The Compañía Minera Antamina SA was established in 1996 to mine zinc, copper, silver and molybdenum in the northwestern Andean department (province) of Ancash.
Economist Humberto Campodónico estimates that the company, which operates the world’s largest combined copper and zinc mine, took in earnings of over six billion dollars in the 2006-2009 period.
Since the boom in metals prices began in 2004, the profits of mining companies operating in Peru have skyrocketed.
“Top 10,000 Mining Companies in Peru”, put out by the country’s leading bilingual publishing company, Peru: Top Publications, reported that Antamina’s earnings doubled from nearly 837 million dollars in 2005 to 1.6 billion dollars in 2007.
The publication points out that Peru is now the world’s leading producer of silver and tellurium; second in zinc; third in copper, tin and bismuth; fourth in lead, molybdenum and arsenic; sixth in gold and selenium; seventh in indium; thirteenth in cadmium; and seventeenth in iron
“These tax incentives should not be offered any more because times have changed in Peru, where there is newfound stability, level of economic growth and high revenue levels for mining companies,” Campodónico, who criticised the tax exemptions in his weekly column in the local paper La República, told IPS.
“The government should sit down and renegotiate the contracts with the companies,” he maintained.
When the Fujimori administration signed the tax stability contracts with the largest mining companies operating here, Peru was plagued by hyperinflation and an armed conflict between government forces and the Maoist Shining Path rebels and smaller MRTA that did not come to an end until 2000.
Around half of the contracts, which froze the tax regime in force at signing for a fixed term, have already expired.
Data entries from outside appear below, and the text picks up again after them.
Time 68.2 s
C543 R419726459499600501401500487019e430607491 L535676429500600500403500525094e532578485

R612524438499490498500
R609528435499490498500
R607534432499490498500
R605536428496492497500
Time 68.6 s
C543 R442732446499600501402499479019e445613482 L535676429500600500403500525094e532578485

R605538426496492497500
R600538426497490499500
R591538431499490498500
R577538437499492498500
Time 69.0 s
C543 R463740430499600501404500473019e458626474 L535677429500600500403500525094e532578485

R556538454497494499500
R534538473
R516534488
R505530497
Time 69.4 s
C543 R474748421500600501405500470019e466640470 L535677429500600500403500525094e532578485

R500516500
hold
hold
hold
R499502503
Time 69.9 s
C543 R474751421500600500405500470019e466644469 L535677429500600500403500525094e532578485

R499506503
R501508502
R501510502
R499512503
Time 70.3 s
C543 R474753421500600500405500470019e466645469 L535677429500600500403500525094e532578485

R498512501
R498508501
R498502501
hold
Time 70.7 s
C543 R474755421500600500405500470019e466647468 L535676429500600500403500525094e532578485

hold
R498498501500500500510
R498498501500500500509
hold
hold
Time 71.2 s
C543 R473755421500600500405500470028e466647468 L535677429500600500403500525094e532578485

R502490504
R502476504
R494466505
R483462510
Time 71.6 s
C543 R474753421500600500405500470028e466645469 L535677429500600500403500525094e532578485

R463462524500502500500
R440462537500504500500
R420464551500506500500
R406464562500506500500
But 11 are still in force, benefiting the biggest mining corporations in Peru, including Xstrata, Teck Cominco, the U.S.-based Newmont Mining, and Canada’s Barrick Gold.
One of the mines that still enjoys legal stability contracts is Yanacocha, the largest gold mine in Latin America and second largest in the world, operated by Newmont.
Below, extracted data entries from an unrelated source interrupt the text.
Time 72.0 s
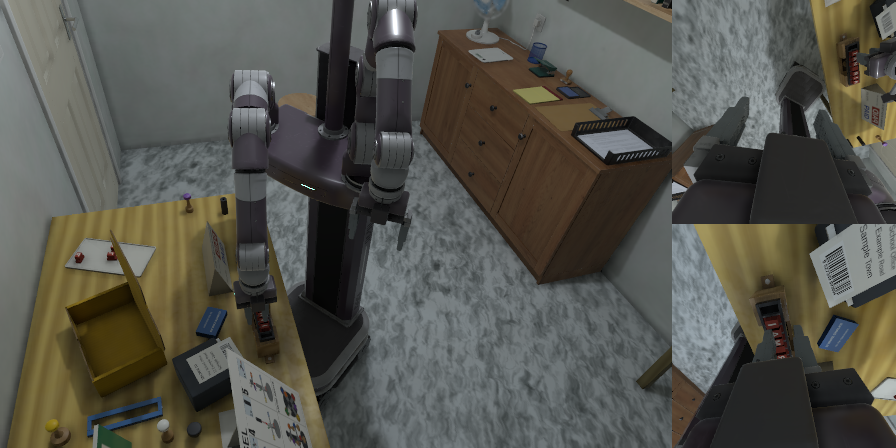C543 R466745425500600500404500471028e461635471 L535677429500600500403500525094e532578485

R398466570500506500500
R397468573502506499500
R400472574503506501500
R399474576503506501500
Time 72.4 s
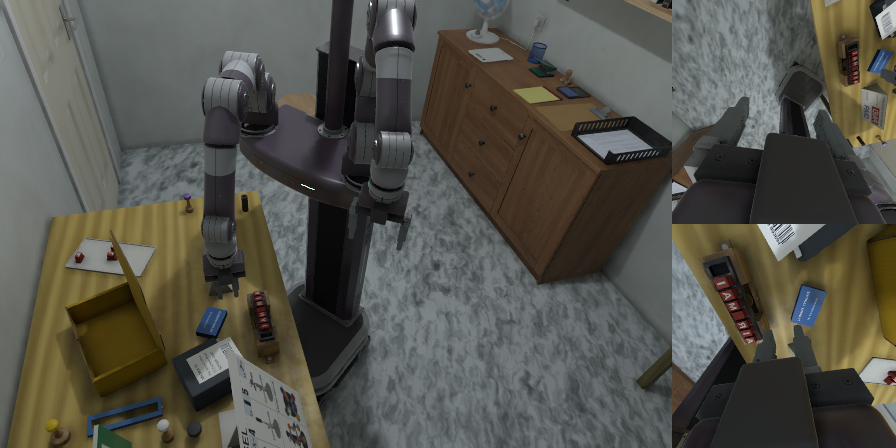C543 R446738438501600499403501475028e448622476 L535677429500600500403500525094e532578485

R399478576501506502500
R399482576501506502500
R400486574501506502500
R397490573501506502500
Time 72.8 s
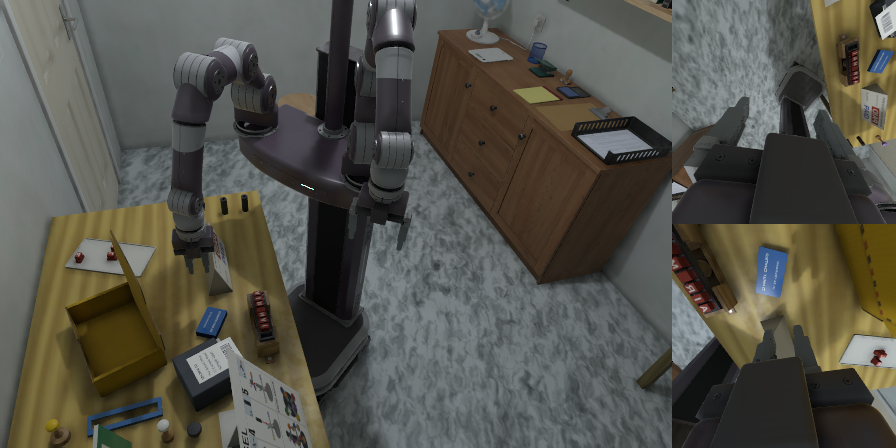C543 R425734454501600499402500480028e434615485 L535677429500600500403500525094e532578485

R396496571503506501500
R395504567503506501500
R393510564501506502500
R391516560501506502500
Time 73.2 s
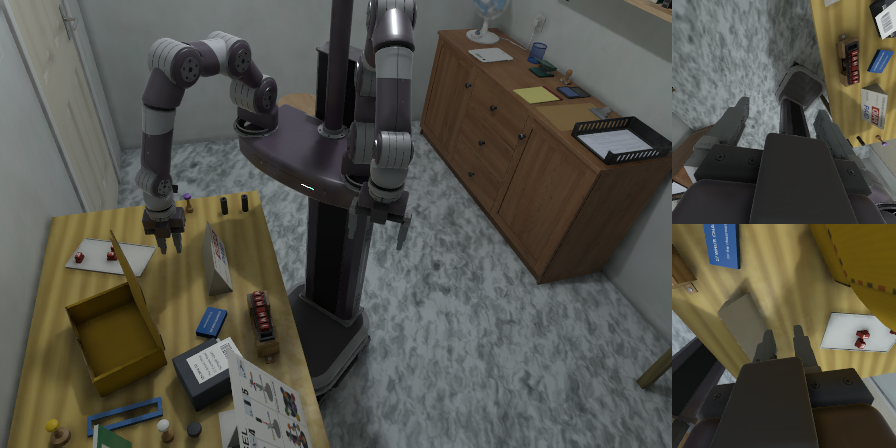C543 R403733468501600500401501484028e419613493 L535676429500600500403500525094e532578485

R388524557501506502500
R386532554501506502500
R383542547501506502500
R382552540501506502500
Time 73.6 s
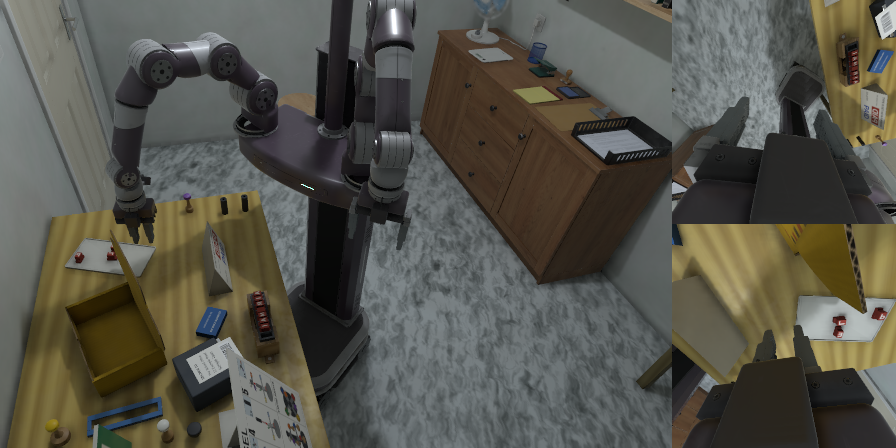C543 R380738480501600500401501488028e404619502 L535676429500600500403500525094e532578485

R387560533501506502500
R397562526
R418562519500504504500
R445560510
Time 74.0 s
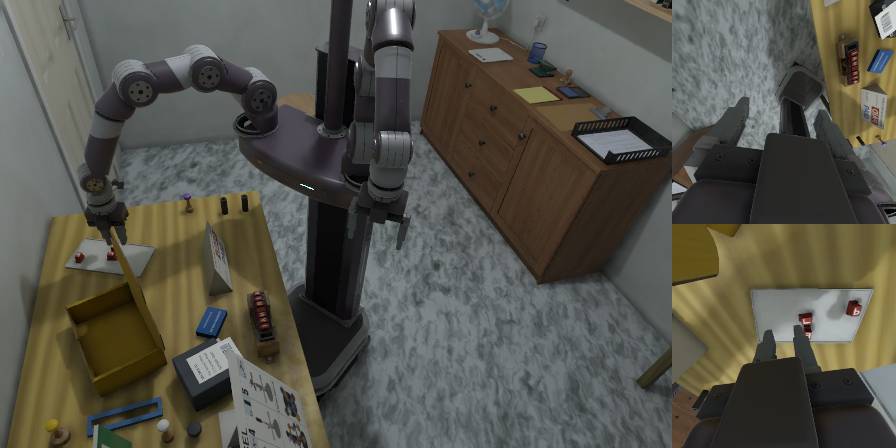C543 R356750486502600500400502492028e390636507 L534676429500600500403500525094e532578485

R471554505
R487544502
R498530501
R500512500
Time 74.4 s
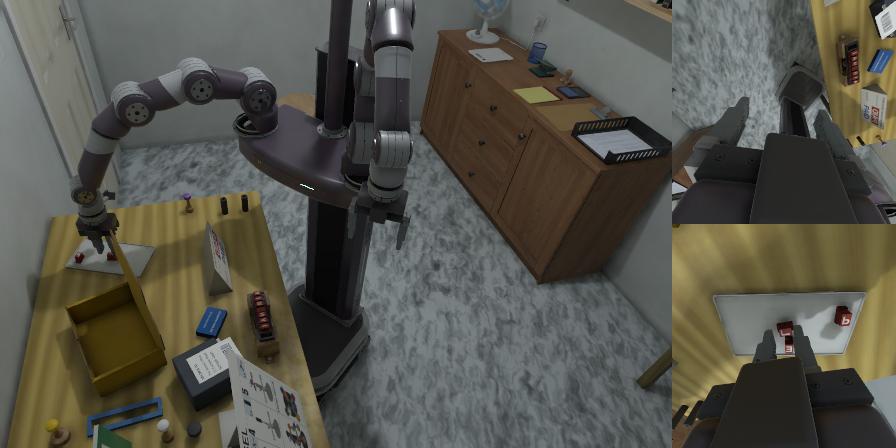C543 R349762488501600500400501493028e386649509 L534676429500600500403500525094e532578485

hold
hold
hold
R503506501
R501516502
The law enabling mining companies to sign contracts allowing them to reinvest up to 800 percent of their profits tax-free was modified in 2000. But the existing legal stability contracts remained in place, allowing 10 companies to retain their privileged tax-free reinvestment status.
Tax stability contracts signed since that year only exempt companies from paying royalties, and do not give them the option of reinvesting earnings tax-free.
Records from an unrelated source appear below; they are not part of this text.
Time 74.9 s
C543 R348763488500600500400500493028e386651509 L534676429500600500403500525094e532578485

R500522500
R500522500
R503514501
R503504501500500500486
During the administration of Alejandro Toledo (2001-2006), another five stability contracts were signed.
“The country ties its hands legally with these contracts signed with mining companies,” said Campodónico, who pointed out that the constitution stipulates that business contracts can only be modified through mutual agreement, not unilaterally by the government.
“This is not the case in any other Latin American country, and it infringes on our sovereignty,” he added
Campodónico said Antamina, which hoped to recoup its initial investment of 2.2 billion dollars in 10 to 15 years, already did so in its first three years of operation.
Antamina’s corporate affairs manager Gonzalo Quijandría acknowledged to IPS that mining companies with tax stability contracts are “in a privileged position,” but pointed out that “the benefit is legally binding.”
Quijandría differed with the view that there is a climate of stability for business in Peru, arguing that protests and social unrest in mining regions continue to make it difficult to draw investors interested in developing the mining industry, the motor of the Peruvian economy.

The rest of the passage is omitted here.